How To Uncover the Secrets of F1 Pit Stops — A Python-Powered Analysis

Leveraging data analysis to unravel Formula 1 pit stop patterns

Patrick Kalkman

May 19, 2023 — 13 min read

A Formula 1 car racing on a wet circuit. Image generated by Midjourney, prompt by the author.

Beneath the electric buzz of the neon lights, the pulse of an undeniable shared passion radiated through the room.

Liam and Olivia, each clutching their throw pillows decorated with emblems of their favorite teams, were on the edge of their seats. Their eyes were glued to the screen, watching the Formula 1 race with intense focus and heart-throbbing anticipation.

Liam, always the Ferrari enthusiast, wore his team’s scarlet red t-shirt, while Olivia, a Red Bull devotee, donned a cap with the iconic charging bulls logo.

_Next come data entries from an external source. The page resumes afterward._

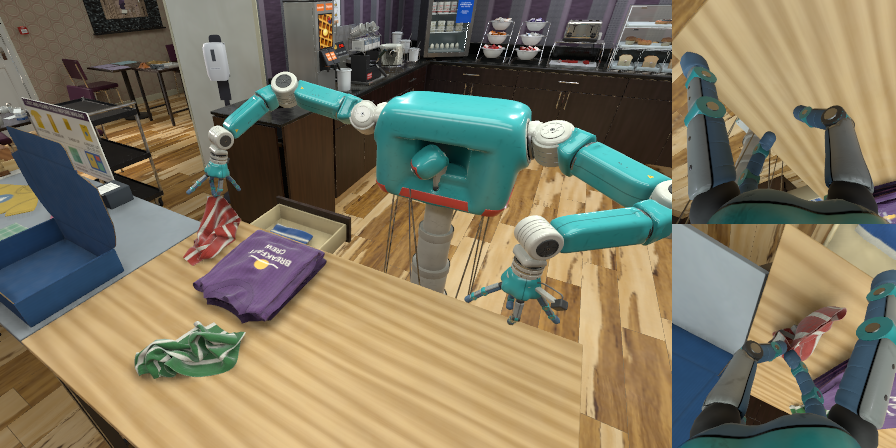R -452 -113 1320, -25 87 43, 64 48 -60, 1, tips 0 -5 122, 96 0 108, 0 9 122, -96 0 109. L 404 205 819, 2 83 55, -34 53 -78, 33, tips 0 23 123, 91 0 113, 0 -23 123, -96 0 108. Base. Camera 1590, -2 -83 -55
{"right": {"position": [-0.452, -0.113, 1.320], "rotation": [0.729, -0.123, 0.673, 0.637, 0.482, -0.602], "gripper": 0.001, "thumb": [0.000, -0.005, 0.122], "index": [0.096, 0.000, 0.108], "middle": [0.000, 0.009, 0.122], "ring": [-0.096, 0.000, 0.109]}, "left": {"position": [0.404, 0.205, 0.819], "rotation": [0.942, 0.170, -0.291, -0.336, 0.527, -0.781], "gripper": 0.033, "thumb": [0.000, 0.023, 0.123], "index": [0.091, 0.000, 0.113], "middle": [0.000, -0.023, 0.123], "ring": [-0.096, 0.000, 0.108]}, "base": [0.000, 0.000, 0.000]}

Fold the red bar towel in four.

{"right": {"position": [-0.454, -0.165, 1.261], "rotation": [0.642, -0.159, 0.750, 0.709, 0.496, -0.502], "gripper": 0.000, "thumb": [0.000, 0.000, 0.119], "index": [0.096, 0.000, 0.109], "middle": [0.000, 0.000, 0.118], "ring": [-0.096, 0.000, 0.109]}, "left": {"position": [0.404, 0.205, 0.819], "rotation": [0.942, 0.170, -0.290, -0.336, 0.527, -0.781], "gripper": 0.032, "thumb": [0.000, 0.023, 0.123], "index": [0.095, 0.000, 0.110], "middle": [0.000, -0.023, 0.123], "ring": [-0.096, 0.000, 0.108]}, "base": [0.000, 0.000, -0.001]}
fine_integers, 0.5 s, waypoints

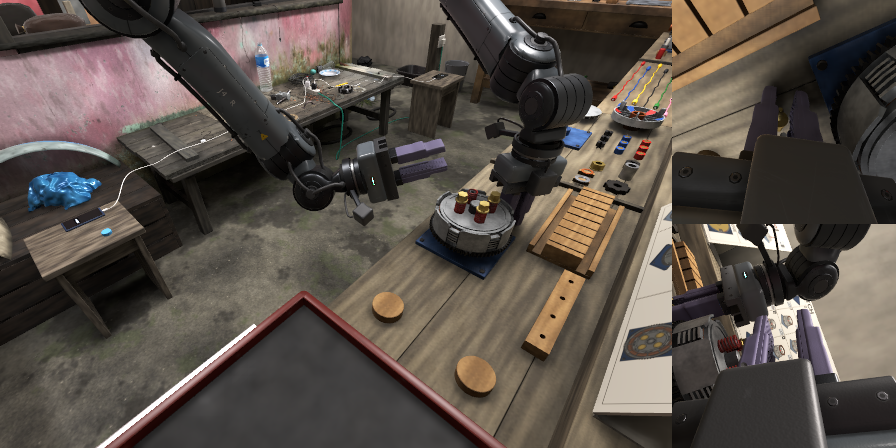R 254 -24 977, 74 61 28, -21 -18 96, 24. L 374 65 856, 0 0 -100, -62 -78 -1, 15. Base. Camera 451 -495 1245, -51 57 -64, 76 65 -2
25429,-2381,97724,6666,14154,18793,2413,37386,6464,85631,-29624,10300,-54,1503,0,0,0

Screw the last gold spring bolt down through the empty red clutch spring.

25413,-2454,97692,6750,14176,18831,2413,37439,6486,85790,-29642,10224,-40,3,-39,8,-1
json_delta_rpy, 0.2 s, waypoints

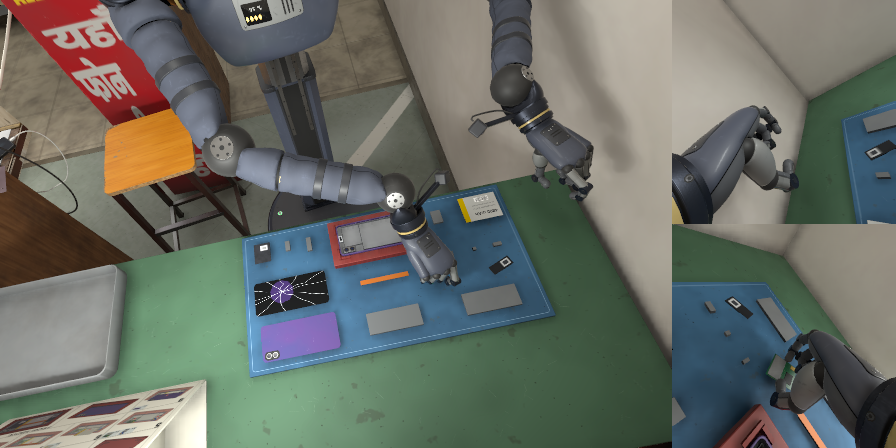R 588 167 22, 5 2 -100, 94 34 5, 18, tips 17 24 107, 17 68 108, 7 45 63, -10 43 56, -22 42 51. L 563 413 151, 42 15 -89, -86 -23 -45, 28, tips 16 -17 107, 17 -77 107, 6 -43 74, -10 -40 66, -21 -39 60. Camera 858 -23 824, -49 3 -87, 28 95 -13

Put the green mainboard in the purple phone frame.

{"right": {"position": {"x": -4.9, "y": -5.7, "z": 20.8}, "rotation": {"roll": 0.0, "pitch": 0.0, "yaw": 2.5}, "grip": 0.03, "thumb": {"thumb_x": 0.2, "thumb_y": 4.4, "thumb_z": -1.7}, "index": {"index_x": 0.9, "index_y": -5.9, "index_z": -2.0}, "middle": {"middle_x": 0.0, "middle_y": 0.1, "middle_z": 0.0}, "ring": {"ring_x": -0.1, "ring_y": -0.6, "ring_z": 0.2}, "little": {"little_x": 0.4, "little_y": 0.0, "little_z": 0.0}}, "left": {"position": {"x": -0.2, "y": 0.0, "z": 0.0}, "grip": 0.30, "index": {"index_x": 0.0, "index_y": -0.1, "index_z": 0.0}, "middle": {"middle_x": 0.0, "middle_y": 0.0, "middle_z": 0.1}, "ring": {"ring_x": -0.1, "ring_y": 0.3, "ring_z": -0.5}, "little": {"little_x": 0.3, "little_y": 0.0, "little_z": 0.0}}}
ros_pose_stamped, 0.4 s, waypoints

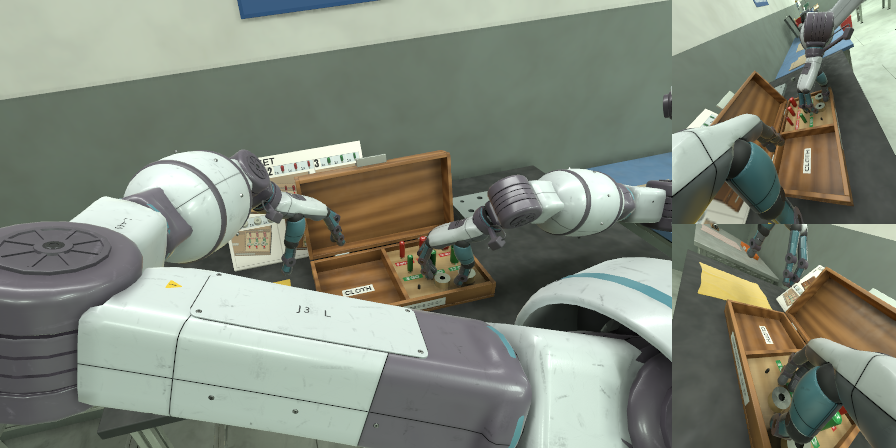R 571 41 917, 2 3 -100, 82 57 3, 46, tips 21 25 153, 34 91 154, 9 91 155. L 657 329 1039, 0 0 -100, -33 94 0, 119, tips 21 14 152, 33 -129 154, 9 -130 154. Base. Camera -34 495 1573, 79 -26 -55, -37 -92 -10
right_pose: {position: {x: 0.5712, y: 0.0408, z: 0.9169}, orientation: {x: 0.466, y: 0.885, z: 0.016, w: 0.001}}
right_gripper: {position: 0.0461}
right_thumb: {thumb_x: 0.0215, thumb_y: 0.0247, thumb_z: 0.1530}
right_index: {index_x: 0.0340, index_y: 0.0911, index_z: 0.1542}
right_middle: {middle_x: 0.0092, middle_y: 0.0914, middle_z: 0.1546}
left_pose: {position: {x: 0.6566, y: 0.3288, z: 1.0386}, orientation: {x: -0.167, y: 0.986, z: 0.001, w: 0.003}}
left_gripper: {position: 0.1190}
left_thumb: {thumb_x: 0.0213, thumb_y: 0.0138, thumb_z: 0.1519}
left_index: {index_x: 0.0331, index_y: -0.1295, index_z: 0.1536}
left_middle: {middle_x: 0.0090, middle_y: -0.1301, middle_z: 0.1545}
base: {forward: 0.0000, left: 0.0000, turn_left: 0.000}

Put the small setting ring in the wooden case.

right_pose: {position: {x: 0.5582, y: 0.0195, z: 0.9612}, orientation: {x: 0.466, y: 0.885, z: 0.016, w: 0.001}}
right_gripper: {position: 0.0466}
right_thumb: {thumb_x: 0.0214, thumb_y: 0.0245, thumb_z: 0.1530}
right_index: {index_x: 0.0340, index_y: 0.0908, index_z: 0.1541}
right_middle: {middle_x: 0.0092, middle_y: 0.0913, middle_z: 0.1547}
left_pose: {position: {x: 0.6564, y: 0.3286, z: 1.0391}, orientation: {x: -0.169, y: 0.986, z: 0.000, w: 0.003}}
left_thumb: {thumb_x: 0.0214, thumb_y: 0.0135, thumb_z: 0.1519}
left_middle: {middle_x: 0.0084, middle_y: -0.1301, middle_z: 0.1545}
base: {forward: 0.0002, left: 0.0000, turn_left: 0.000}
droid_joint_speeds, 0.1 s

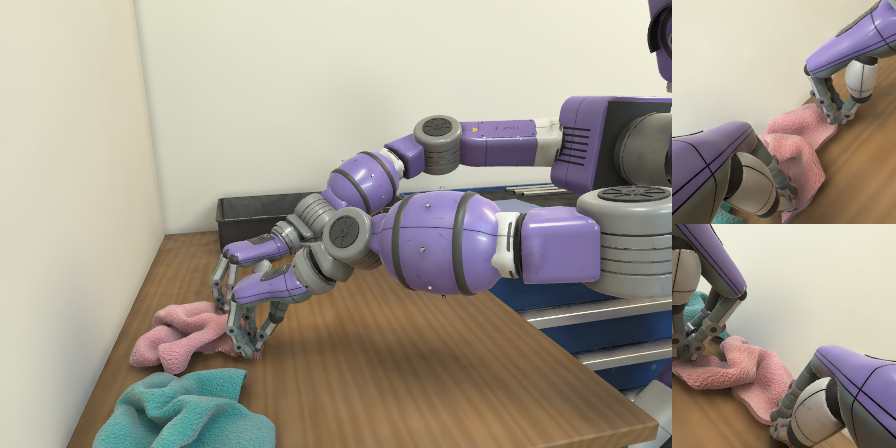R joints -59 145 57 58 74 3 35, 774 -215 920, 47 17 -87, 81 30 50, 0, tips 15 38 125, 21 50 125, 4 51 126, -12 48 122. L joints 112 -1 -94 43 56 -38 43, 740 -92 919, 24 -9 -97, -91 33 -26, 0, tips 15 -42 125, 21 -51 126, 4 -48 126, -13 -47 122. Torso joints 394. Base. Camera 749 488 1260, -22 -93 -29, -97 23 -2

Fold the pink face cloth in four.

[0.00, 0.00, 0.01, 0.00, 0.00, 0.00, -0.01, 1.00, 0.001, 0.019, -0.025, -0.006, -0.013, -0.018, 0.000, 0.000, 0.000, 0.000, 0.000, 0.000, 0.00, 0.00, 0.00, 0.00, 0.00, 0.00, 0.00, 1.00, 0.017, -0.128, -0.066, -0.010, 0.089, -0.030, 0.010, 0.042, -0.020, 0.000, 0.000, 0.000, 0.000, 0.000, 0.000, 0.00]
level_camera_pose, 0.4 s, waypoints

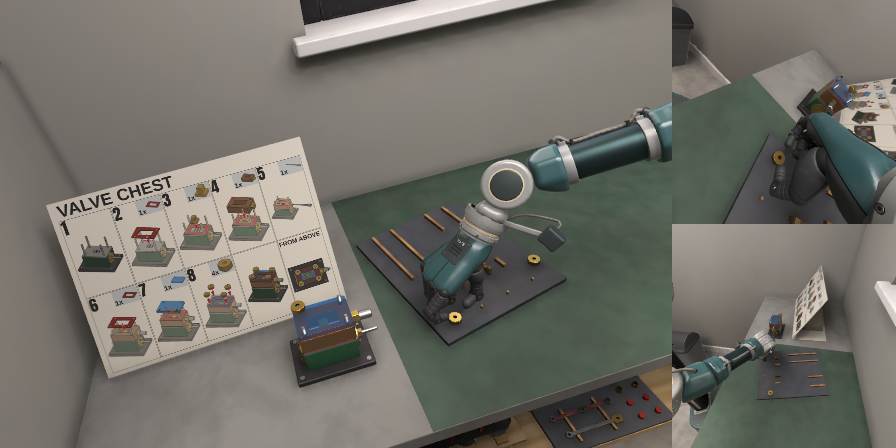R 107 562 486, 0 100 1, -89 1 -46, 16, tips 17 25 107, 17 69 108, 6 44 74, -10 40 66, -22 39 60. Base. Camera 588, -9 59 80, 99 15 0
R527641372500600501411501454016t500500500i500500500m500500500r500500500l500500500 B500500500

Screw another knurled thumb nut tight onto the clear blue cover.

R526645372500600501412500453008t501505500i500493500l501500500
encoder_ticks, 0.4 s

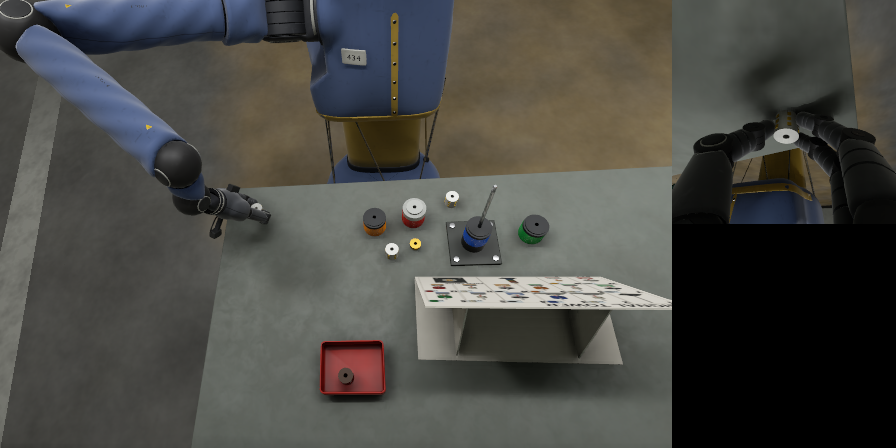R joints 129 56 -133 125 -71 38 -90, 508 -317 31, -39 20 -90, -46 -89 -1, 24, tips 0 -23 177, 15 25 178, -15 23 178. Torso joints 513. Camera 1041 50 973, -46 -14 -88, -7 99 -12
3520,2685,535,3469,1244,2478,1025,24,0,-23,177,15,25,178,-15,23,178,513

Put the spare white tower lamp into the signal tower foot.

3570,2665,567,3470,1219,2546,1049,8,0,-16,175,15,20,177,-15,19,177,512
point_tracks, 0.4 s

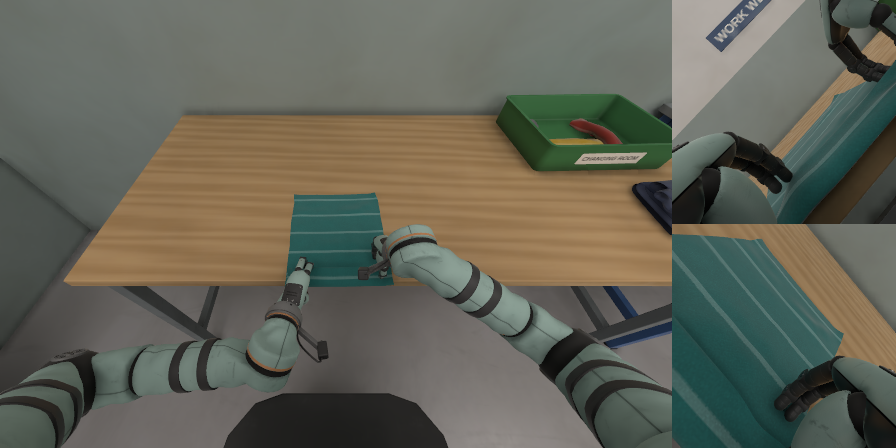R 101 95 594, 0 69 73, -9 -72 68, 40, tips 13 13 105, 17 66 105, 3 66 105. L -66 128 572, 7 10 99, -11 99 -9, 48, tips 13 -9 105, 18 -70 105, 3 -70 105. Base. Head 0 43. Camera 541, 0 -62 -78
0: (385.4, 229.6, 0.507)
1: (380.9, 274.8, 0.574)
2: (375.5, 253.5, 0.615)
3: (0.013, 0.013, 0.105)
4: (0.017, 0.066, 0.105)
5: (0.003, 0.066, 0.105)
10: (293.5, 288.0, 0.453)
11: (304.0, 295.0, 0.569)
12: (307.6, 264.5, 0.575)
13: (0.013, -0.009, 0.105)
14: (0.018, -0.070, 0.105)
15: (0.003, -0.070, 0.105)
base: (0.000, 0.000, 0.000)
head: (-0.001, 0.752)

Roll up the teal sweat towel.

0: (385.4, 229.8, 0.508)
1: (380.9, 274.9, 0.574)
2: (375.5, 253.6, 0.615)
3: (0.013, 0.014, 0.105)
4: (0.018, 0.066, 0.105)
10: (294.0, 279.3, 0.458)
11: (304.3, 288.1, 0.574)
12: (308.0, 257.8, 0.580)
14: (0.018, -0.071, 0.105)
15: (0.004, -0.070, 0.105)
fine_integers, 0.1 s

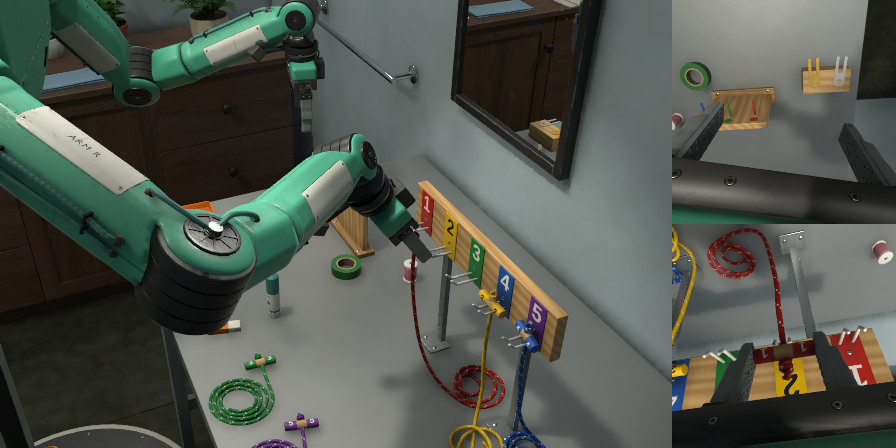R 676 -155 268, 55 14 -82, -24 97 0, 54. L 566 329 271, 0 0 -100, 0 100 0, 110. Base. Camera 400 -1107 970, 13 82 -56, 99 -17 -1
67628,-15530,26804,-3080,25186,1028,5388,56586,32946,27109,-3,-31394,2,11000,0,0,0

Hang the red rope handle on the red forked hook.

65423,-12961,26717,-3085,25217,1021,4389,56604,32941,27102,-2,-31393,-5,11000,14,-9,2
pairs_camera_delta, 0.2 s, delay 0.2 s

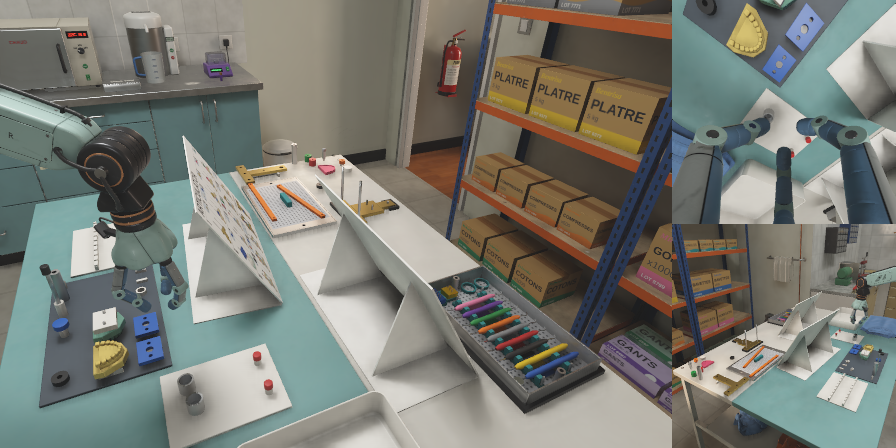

Both were avid fans of the sport, but today, they were not just spectators — they were investigators, hunters on the trail of a question that had been niggling at their minds.

The pit stops piqued their curiosity, those crucial moments of high-stakes choreography that could make or break a race. “It looks like these keep getting faster and faster,” Olivia remarked, her eyes tracking the pit crew’s swift, synchronized movements.

Liam nodded, his brow furrowing in thought. “Is that true? Or does it just look that way?” he wondered aloud.

Olivia, a seasoned Python developer, turned to him with a determined glint in her eyes. “Let’s see if we can verify that,” she proposed. There must be data about Pitstops available on the Web via some API or webpage, she reasoned. And so, their joint investigation into the realm of Formula 1 pit stops began.

This exploration led them down a path that tested their Python skills and understanding of the sport.

As they delved into the data, wrangled with variables, and plotted their findings, they discovered fascinating patterns and insights about the evolution of pit stop times.

This article delves into their journey, showcasing Python's power in data analysis, particularly in answering intriguing questions about pit stops in Formula 1.

The complete suite of Python scripts used for this analysis and the raw data can be accessed through our GitHub repository.

The pit stop

A photo of a Formula 1 team performing a pit stop. — The pitstop during a Formula 1 race. Image generated by Midjourney, prompt by the author.

In Formula 1 racing, a pit stop is a pause the racing cars make in the pit box for new tires, minor repairs, mechanical adjustments, a driver change (not in Formula 1), or any combination. The pit stop is crucial and can distinguish between winning and losing a race.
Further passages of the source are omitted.